TEMPO.CO, Jakarta - Terdakwa ujaran kebencian, Asma Dewi, mengajukan saksi ahli yang meringankan dalam sidang lanjutan perkaranya di Pengadilan Negeri Jakarta Selatan, Selasa, 23 Januari 2018. Dalam agenda sidang hari ini, kubu Asma Dewi mendatangkan ahli bahasa, ahli pidana, dan ahli media sosial.
Dalam persidangan, ahli bahasa Universitas Negeri Jakarta, Erfi Firmansyah, mengatakan unggahan beberapa pernyataan Asma Dewi di akun media sosialnya bukan termasuk ujaran kebencian.
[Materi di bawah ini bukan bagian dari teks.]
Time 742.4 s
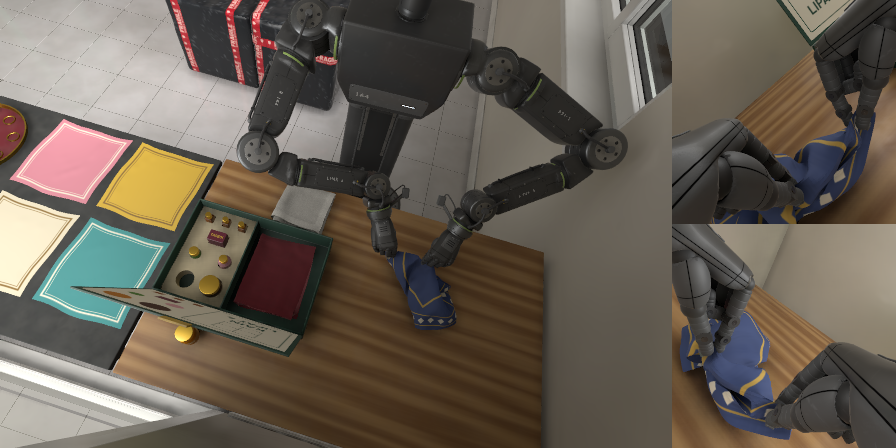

Adapun unggahan yang dimaksud adalah kata “rezim”, “koplak”, “Cina”, dan “edun”.
"Saya menganalisis satu per satu posting-an, tidak secara kait-mengait. Jadi apa yang disampaikan satu, dua, tiga, empat, atau lebih (unggahan) itu lebih banyak merupakan kritik, seperti “rezim” tadi," ucap Erfi dalam persidangan.
Pada 22 Juli 2016, akun Facebook Asma Dewi menyebarkan video Primetime News tayangan Metro TV dengan judul “Mentan yakin impor jeroan stabilkan harga” dengan komentar “edun”. Lalu, Asma Dewi mengunggah ulang dan menanggapinya dengan komentar, “Rezim koplak. Di luar negeri di buang, di sini disuruh makan rakyatnya.”
Ketua majelis hakim, Aris Bawono, mempertanyakan makna koplak yang ditulis Asma Dewi. Soalnya, makna kata tersebut apakah bisa diartikan sebagai ungkapan bodoh atau gila.
Namun Erfi menuturkan koplak tidak bisa disamakan dengan gila atau bodoh. Namun, ucap Erfi, koplak merupakan kata yang bermakna lucu atau gokil. "Maknanya tidak bisa diartikan menurut kultur Jawa atau Batak. Sebab, disampaikannya di Jakarta."
Selain itu, penuntut umum bertanya kepada Erfi terkait dengan makna edun. Menurut jaksa, edun seperti bermakna edan atau gila. Namun Erfi menyatakan kata tersebut tidak mempunyai makna. "Artinya tidak ada di KBBI (Kamus Besar Bahasa Indonesia)."
Lebih jauh, ia menuturkan makna unggahan yang ditulis Asma Dewi hanya diketahui yang bersangkutan. Jadi, kata yang diunggahnya tidak bisa disebut sebagai ujaran kebencian. "Yang tahu makna yang diucapkannya hanya yang bersangkutan," katanya.
Selain menghadirkan Erfi, kubu Asma Dewi mendatangkan ahli media sosial politik kebangsaan, Alvin Yudistira, dan Abdul Chair Ramadhan, ahli pidana Sekolah Tinggi Ilmu Hukum Iblam. Sidang sempat diskors pada pukul 18.00 dan dimulai lagi pukul 20.00 untuk meminta keterangan saksi ahli pidana dan media sosial.